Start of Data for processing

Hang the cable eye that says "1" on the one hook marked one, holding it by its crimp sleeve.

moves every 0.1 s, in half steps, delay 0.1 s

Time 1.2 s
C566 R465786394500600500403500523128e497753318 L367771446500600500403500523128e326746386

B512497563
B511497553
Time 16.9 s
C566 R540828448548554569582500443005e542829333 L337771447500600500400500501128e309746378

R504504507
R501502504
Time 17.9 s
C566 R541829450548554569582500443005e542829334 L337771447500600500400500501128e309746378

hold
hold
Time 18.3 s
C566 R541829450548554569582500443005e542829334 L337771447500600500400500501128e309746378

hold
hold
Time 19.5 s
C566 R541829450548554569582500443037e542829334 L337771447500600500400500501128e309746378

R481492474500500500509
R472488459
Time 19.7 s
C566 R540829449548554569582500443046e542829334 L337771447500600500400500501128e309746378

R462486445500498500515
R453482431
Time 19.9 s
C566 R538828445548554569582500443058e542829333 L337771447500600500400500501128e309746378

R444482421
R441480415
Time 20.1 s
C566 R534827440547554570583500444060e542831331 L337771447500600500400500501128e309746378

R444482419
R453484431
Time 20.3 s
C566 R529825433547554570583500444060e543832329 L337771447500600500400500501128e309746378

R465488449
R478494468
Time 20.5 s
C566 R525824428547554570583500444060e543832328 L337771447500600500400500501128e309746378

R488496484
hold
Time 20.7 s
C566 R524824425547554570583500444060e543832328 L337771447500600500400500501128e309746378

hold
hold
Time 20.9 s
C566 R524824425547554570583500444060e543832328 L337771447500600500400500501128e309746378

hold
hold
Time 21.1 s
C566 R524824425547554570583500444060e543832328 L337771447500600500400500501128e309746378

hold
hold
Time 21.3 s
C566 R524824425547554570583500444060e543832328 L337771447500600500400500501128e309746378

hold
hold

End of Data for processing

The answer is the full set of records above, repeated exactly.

Hang the cable eye that says "1" on the one hook marked one, holding it by its crimp sleeve.

moves every 0.1 s, in half steps, delay 0.1 s

Time 1.2 s
C566 R465786394500600500403500523128e497753318 L367771446500600500403500523128e326746386

B512497563
B511497553
Time 16.9 s
C566 R540828448548554569582500443005e542829333 L337771447500600500400500501128e309746378

R504504507
R501502504
Time 17.9 s
C566 R541829450548554569582500443005e542829334 L337771447500600500400500501128e309746378

hold
hold
Time 18.3 s
C566 R541829450548554569582500443005e542829334 L337771447500600500400500501128e309746378

hold
hold
Time 19.5 s
C566 R541829450548554569582500443037e542829334 L337771447500600500400500501128e309746378

R481492474500500500509
R472488459
Time 19.7 s
C566 R540829449548554569582500443046e542829334 L337771447500600500400500501128e309746378

R462486445500498500515
R453482431
Time 19.9 s
C566 R538828445548554569582500443058e542829333 L337771447500600500400500501128e309746378

R444482421
R441480415
Time 20.1 s
C566 R534827440547554570583500444060e542831331 L337771447500600500400500501128e309746378

R444482419
R453484431
Time 20.3 s
C566 R529825433547554570583500444060e543832329 L337771447500600500400500501128e309746378

R465488449
R478494468
Time 20.5 s
C566 R525824428547554570583500444060e543832328 L337771447500600500400500501128e309746378

R488496484
hold
Time 20.7 s
C566 R524824425547554570583500444060e543832328 L337771447500600500400500501128e309746378

hold
hold
Time 20.9 s
C566 R524824425547554570583500444060e543832328 L337771447500600500400500501128e309746378

hold
hold
Time 21.1 s
C566 R524824425547554570583500444060e543832328 L337771447500600500400500501128e309746378

hold
hold
Time 21.3 s
C566 R524824425547554570583500444060e543832328 L337771447500600500400500501128e309746378

hold
hold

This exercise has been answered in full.